A secondary character in the novel is Oona’s mother. She is the character through which the theme of conspiracy theories is most directly explored, although Oona’s own online presence is also relevant to the theme. Oona’s mother is never identified by her own name. She is always named in relation to her daughter and often described by the narrator from Oona’s point of view. Oona’s mother was suffering after her son’s death, and this is the reason why Oona gave up her life in the city to come home and care for her. In the text, the older woman is first described negatively, stating that she had not always been a “fantasist”—at least not when Oona and her brother were children (21). The choice of fantasist is unusual, as the word typically used, at least in the US, is fanatic. It is possible that the word is a neologism, or new word developed to define someone like her who has become committed to online conspiracy theories. Oona revises her description, connecting her mother’s fanaticism to fantasy by explaining that previously “the fantasy she inhabited was a common one” (21), including beliefs that life was fair and good and people got what they deserved.

Her mother’s online life was a kind of fantasy or virtual existence, and one in which she and other conspiracy-theory adherents believed that there was a plot against people like her that had been brewing for decades, maybe even centuries (49). She is physically sickened by seeing her white daughter being intimate with a person of color, and she becomes ill when her own daughter later changes. One of the last characters to change in the novel, she eventually accepts her new self, as well as her daughter, and later, her granddaughter. In that sense, she is a dynamic character. However, her desire to share her legacy of whiteness with her granddaughter suggests that she has not entirely evolved as a character in the same way that Oona and Anders have.

Anders’s Father

Anders’s father is the last white man after whom the novel is named. He is the only character who never changes, as he dies before this can happen. As such, he symbolizes the death of the former way of life of white supremacy. Like Oona’s mother, he is never given his own name, and is always seen in relation to his son, Anders. He and Anders were never close, as Anders was more similar to his mother. Before his illness, he had been a construction foreman, a job associated with traditional masculinity, similar to the members of the gym where Anders works. He was capable of violence, having hurt Anders when the boy was careless with a loaded rifle. Despite his illness, he still exuded a kind of physical strength: “for all his gauntness, his back was erect and his forearms were like corded ropes, and he could walk carrying an improbably load and barely sway, with the kind of strength that just got things done, a fearsome strength if Anders was honest” (28). He is a man who inspires respect, but not necessarily love.

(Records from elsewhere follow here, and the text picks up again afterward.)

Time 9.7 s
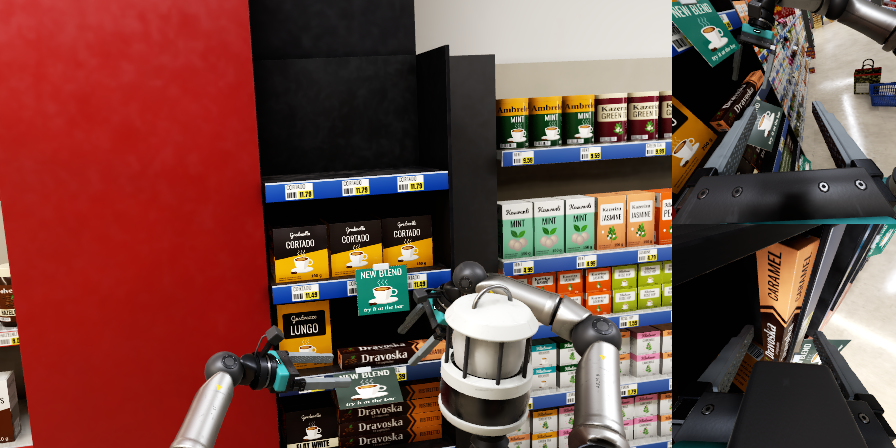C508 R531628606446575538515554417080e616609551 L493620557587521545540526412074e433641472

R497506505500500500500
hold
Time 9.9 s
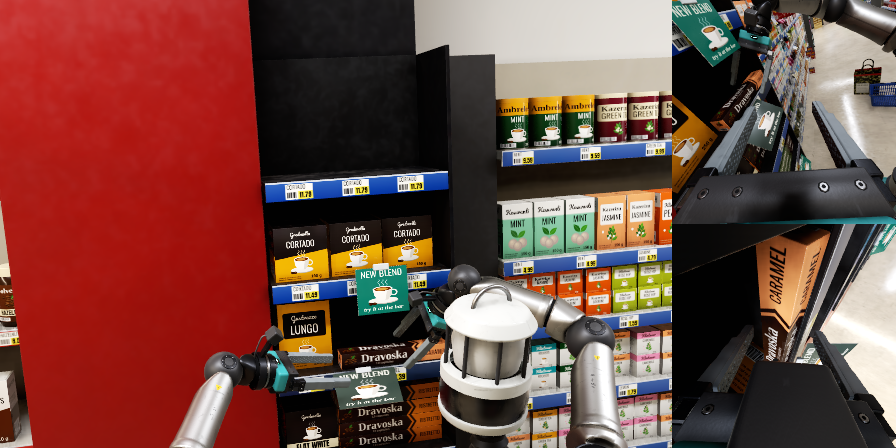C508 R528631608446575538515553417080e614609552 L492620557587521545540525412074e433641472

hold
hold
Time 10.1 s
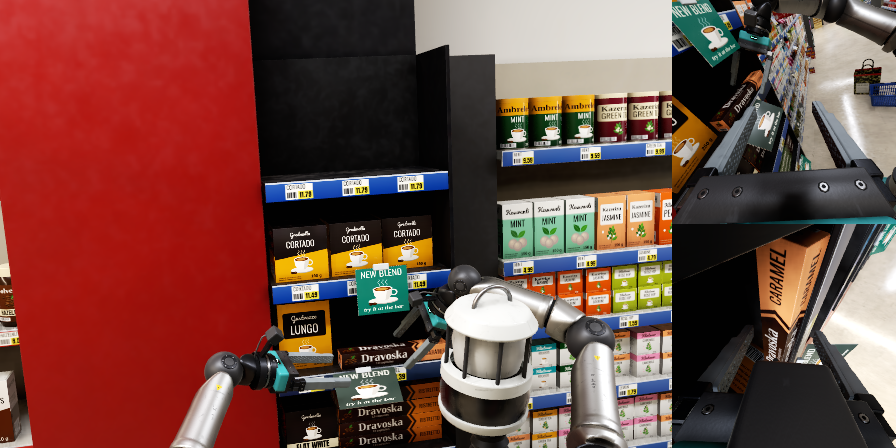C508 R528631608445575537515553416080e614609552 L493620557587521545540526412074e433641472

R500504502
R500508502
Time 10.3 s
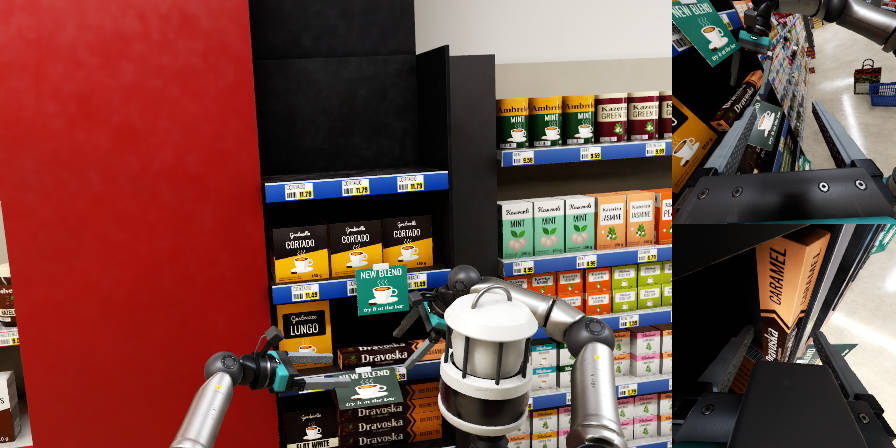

This unlikability changes after Anders moves back home, both to escape the violence in the city and to care for his dying father. When he first sees his changed son, he is unable to look at him directly. Slowly, he is able to express love for his son, even squeezing Anders’s shoulder. He does this when he decides to accept his son and welcome him back home. He protects his son by making sure Anders’s car is hidden and keeping the curtains drawn. As the narrator explains, “Anders’s father was ready to do right by his son, it was a duty that meant more to him than life” (95). While the death of his father connects to the theme of Loss and Mourning, it also suggests the possibility of growth and redemption. The character of Anders’s father is dynamic and plays a strong symbolic and thematic role in the text.